If a detached Bash/Agent busy-wait must keep lighting the pip (preserving #1015 exactly), the fallback makes the outstanding-set self-expiring instead of narrowing the trigger — a layered, transcript-only veto inside outstandingBackgroundTasks. Heavier (a magic threshold + a small classifier) but behavior-preserving for the live case:

// core.ts — outstandingBackgroundTasks (441-487), sketch of the layered veto
  const launched = new Map();      // taskId → { runId, index, atMs }
  const completed = new Set();
  let newestMs = null;             // newest timestamp across ALL entries (metadata too)
  let lastHumanTurn = -1;          // index of the newest genuine human prompt

  lines.forEach((raw, i) => {
    let entry; try { entry = JSON.parse(raw); } catch { return; }
    const ms = Date.parse(entry.timestamp ?? "");                 // NaN-safe
    if (!Number.isNaN(ms)) newestMs = Math.max(newestMs ?? ms, ms);
    if (entry.type === "queue-operation") { /* …completed.add(id)… */ return; }
    if (entry.type !== "user") return;
    if (isGenuineHumanTurn(entry)) lastHumanTurn = i;             // real prompt, not machinery
    // …launched.set(taskId, { runId, index: i, atMs }) …
  });

  const out = [];
  for (const [taskId, { runId, index, atMs }] of launched) {
    if (completed.has(taskId)) continue;
    if (atMs !== null && newestMs !== null && newestMs - atMs > STALE_BG_MS) continue;  // staleness
    if (lastHumanTurn > index) continue;                                                // human spoke after
    out.push({ taskId, runId });
  }
  return out;

isGenuineHumanTurn reuses isInterruptMarker + toolResultBlock: a user entry is a real prompt only if it carries no tool_result block, isn’t an interrupt marker, and its text doesn’t start with < (filters injected <command-*> / <task-notification> strings). Both vetoes fail safe (absent timestamp ⇒ not-stale; classifier defaults to “machinery” on ambiguity), so older fixtures keep today’s behavior. This is the fallback, not the lead: it carries the STALE_BG_MS magic number and a heuristic classifier — accidental complexity the recommended narrowing doesn’t have.
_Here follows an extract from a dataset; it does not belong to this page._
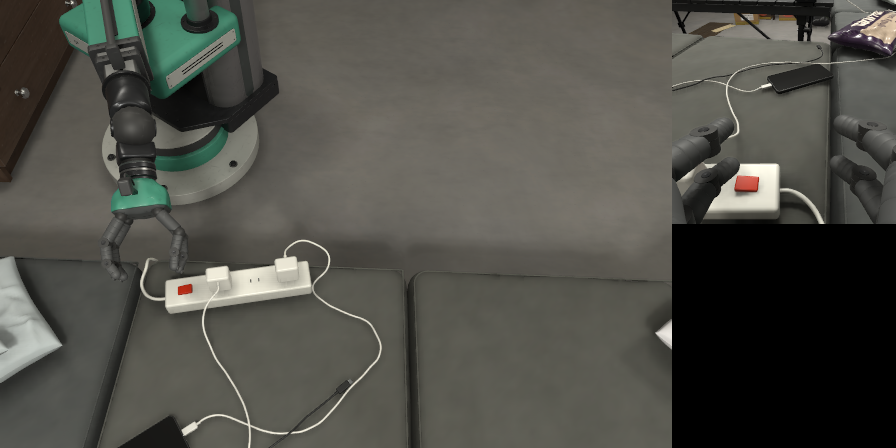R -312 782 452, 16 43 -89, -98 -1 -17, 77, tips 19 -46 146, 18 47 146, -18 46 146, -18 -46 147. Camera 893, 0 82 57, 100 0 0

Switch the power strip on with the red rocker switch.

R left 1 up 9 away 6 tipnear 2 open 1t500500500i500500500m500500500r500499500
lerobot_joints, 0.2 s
Test plan — close both coverage gaps

The bug shipped because neither layer exercises a launch that never completes: every promotion unit test supplies a completion marker, and the running_background e2e scenario mocks the final state rather than deriving it.

Open risks & residuals

If we ship the recommended fix: a detached Bash/Agent busy-wait no longer lights the pip (deliberate; recoverable via the alternative veto scoped to runId == null). The Workflow-orphan residual is closed by liveOutstandingTasks gating on a fresh, non-terminal journal. Not a data-level fix — the launch marker stays in the transcript forever; only the promotion policy reads it differently.
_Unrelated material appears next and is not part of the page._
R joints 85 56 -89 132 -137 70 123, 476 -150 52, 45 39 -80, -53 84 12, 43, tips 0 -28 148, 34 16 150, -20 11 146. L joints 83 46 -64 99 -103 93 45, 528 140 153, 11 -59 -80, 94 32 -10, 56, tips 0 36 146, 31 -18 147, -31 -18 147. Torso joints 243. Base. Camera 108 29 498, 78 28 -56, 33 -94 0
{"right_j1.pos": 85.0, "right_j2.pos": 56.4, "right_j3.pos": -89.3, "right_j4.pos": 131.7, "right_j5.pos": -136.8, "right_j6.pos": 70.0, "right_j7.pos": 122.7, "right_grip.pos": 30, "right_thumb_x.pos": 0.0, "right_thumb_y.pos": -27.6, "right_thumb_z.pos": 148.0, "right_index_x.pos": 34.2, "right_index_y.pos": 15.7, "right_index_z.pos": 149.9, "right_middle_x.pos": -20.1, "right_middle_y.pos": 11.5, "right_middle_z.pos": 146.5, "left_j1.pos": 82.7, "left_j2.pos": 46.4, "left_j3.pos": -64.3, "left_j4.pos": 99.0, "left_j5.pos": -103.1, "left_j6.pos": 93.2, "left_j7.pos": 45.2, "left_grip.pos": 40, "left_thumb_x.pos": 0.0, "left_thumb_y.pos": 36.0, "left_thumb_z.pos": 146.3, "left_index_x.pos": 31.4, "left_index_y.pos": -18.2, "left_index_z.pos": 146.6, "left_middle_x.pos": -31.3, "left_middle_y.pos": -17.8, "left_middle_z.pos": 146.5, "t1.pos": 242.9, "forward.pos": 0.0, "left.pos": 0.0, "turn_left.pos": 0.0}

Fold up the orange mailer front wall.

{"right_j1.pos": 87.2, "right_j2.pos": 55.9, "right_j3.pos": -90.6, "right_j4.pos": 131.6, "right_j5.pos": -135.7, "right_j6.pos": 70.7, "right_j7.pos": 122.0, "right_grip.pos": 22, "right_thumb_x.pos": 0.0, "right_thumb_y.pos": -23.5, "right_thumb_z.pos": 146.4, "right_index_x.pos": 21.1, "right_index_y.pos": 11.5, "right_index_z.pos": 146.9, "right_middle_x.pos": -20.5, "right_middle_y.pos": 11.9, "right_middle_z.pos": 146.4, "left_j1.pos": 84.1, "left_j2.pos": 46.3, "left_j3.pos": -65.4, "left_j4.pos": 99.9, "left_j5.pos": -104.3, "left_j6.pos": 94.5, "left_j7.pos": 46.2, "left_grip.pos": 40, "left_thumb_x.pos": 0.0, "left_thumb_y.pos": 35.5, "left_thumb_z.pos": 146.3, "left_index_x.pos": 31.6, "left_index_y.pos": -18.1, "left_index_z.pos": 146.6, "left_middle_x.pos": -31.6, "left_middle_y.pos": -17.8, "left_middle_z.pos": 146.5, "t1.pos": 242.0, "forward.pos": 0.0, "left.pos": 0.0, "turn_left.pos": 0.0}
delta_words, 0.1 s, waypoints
If we ship the alternative veto: STALE_BG_MS is policy and can’t distinguish an orphaned-and-talked-past task from a genuine long run; a quiet-idle orphan with no further lines persists until the next write; the human-vs-machinery classifier keys off injected user strings and must stay in sync with the format.


Shipped in #1109 : the trigger-narrowing (deriveState promotes only runId != null) plus the journal-liveness gate (liveOutstandingTasks) — closing both the Bash orphan and the Workflow-orphan-after-restart. Grounded by a 13-agent design pass: 4 candidate fixes × adversarial verification over the live transcript, the on-disk artifacts, and the #1015 / #1017 / #1018→#1019 history.